Across the aisle, the leftist Freedom and Refoundation Party (LIBRE)—the main opposition party led by former president Manuel “Mel” Zelaya—falls short from representing a viable option for ruling the country. LIBRE, which works as an umbrella organization for different groups, has been continuously torn between radical and moderate factions—though it is the former who usually makes national headlines. In the last couple of months, party deputies burned a copy of the Constitution in the middle of a congressional debate, while groups that responded to the party’s call for protests came close to setting the U.S. embassy on fire. The party’s incendiary actions sent the wrong message to the local and international community. Hondurans do not want to see the country burn; they simply want solutions for their urgent problems. Unless LIBRE can rein the pyromaniacs in its party, then it will continue to be seen as too extreme to rule the country.

In between the PN and LIBRE is the Liberal Party (PL). The PL, which was once one of the country’s strongest political parties, all-but-broke down following the 2009 coup. In the last two presidential elections of 2013 and 2017, the party received 20.3 percent and 14.7 percent of votes, respectively. Now, the party is led by the uncharismatic Luis Zelaya (no relation to Mel), a former university provost who in the eyes of the public is better known for suing his own mother over his father’s will rather than building an effective opposition to the PN. Personal issues aside, the lack of Zelaya’s coalition-building skills became manifest when in 2017 he refused to join LIBRE in a single coalition against Hernández. Instead, Zelaya opted to pursue a personal candidacy that resulted in the party’s worst electoral performance since democratization in the early 1980’s. In retrospect, the PL’s vote share could have tipped the balance in favor of Salvador Nasralla, who ran on the platform of the Alianza coalition and lost by less than 60,000 votes.

Hope for the future?

While Honduras’ political future looks grim, two features could change the situation. First, there is hope in the country’s youth. Granted, the old guard must first step down for younger ranks to eventually rise. The good news is that there is potential in figures from the opposition including Jórge Cálix, a LIBRE deputy representing Francisco Morazán (the department where Tegucigalpa, Honduras’ capital, is located); José Eduardo Martell, a former PL presidential primary candidate; and Gabriela Blen, who led the movimiento de los indignados, or the protests against corruption triggered by the embezzlement of the IHSS.

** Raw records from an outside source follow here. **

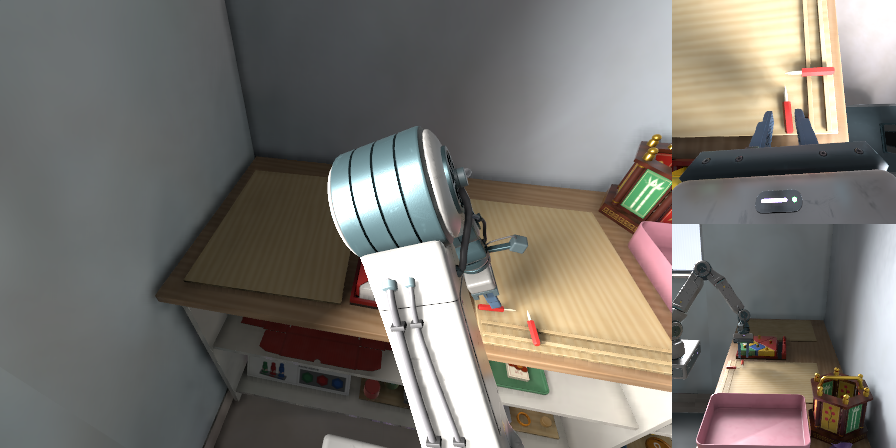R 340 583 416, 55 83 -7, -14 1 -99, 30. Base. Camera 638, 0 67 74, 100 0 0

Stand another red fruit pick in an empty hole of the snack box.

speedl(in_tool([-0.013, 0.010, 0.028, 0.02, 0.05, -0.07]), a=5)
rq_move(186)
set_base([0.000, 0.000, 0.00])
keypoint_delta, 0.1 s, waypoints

A second feature consists of coalition building between LIBRE and the PL. Honduras’ youth needs to be more pragmatic than their stubborn predecessors in reaching agreements. If both parties fail—yet again—to unite in a single front against the PN as they did in 2013 and 2017, then a fourth PN government should not be discarded. But maybe a third time will be the charm.

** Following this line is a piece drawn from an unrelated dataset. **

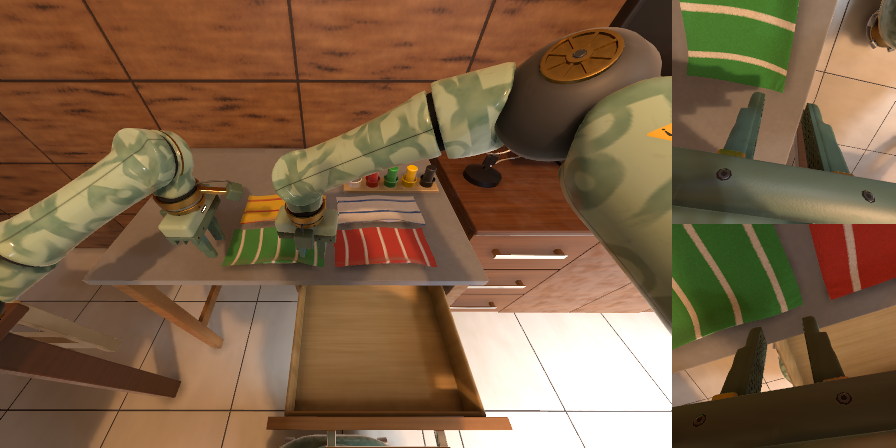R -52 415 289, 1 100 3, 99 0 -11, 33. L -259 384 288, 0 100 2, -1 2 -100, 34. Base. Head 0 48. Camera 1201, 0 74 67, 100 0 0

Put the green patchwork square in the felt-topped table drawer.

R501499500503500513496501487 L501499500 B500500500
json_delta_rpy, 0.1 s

In the meantime, Honduras’ continuous state of crisis seems nowhere near coming to an end. With an uncompromising opposition that fails to coordinate, as well as a former and sitting president besieged by growing evidence of drug trafficking, the political landscape is filled with despair. PN opponents need to set their differences aside and prove that they are ready to rule the country. If not, then Honduras risks falling into a power vacuum that will further undermine its already weakened democracy.